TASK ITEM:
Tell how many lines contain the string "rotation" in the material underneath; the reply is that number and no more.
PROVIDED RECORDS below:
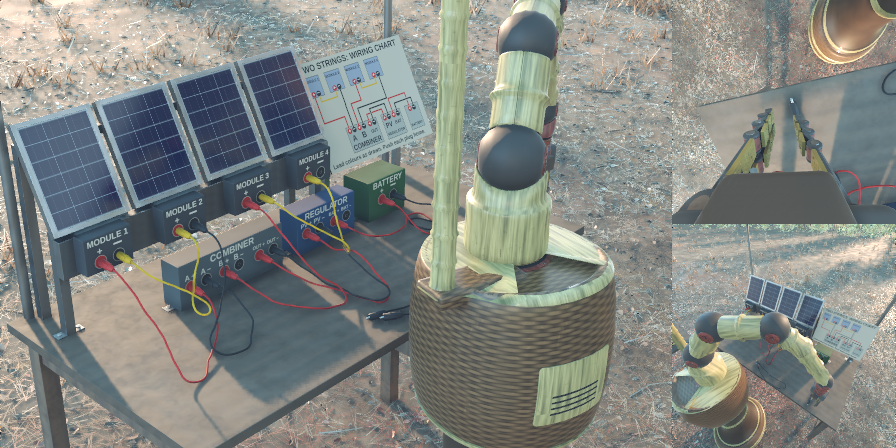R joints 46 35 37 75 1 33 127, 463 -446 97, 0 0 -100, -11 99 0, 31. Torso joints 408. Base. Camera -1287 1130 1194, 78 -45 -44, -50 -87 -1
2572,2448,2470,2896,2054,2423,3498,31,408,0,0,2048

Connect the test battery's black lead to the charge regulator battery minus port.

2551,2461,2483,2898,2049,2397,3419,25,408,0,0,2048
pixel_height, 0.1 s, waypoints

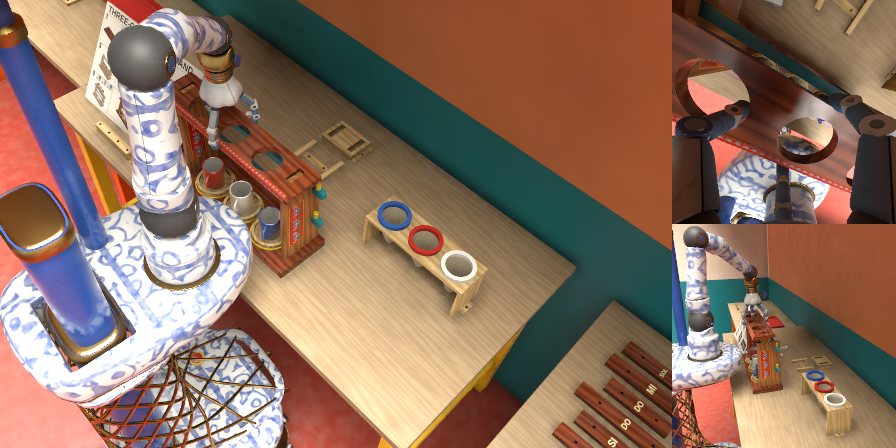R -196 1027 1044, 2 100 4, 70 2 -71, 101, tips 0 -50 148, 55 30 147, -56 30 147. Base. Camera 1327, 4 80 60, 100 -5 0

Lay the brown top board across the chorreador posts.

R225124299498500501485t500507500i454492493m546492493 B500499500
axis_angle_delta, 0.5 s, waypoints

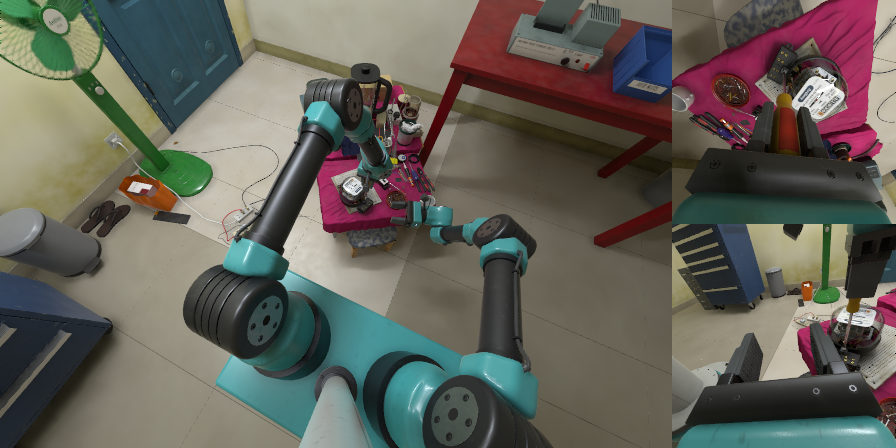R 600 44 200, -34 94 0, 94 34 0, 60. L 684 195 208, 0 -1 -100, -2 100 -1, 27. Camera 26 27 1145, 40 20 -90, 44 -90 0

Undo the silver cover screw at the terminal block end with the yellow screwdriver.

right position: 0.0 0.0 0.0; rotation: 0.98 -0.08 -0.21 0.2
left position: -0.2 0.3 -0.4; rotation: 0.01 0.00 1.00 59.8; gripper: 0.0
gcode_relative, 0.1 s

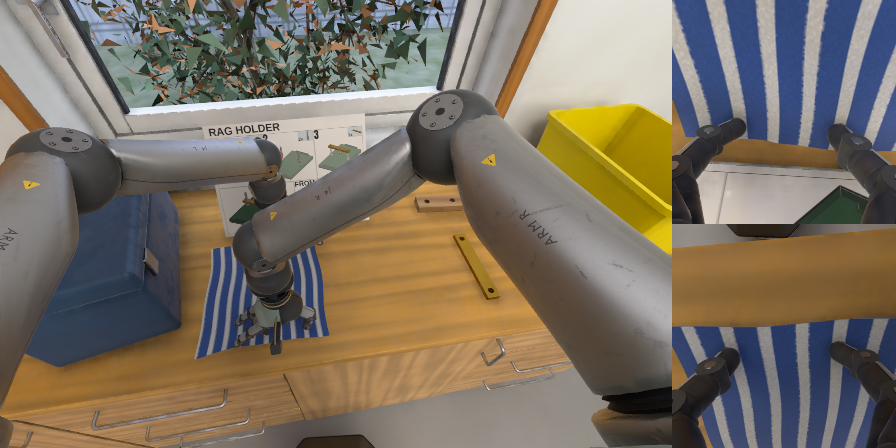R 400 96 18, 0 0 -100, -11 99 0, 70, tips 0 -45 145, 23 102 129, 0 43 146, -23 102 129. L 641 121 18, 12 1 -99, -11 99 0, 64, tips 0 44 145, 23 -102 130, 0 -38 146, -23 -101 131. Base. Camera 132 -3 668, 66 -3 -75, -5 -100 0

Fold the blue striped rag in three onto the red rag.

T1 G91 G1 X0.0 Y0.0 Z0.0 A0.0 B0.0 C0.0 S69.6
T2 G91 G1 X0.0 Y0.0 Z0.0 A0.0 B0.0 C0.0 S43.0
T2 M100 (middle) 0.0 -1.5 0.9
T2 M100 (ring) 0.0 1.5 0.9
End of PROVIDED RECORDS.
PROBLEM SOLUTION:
2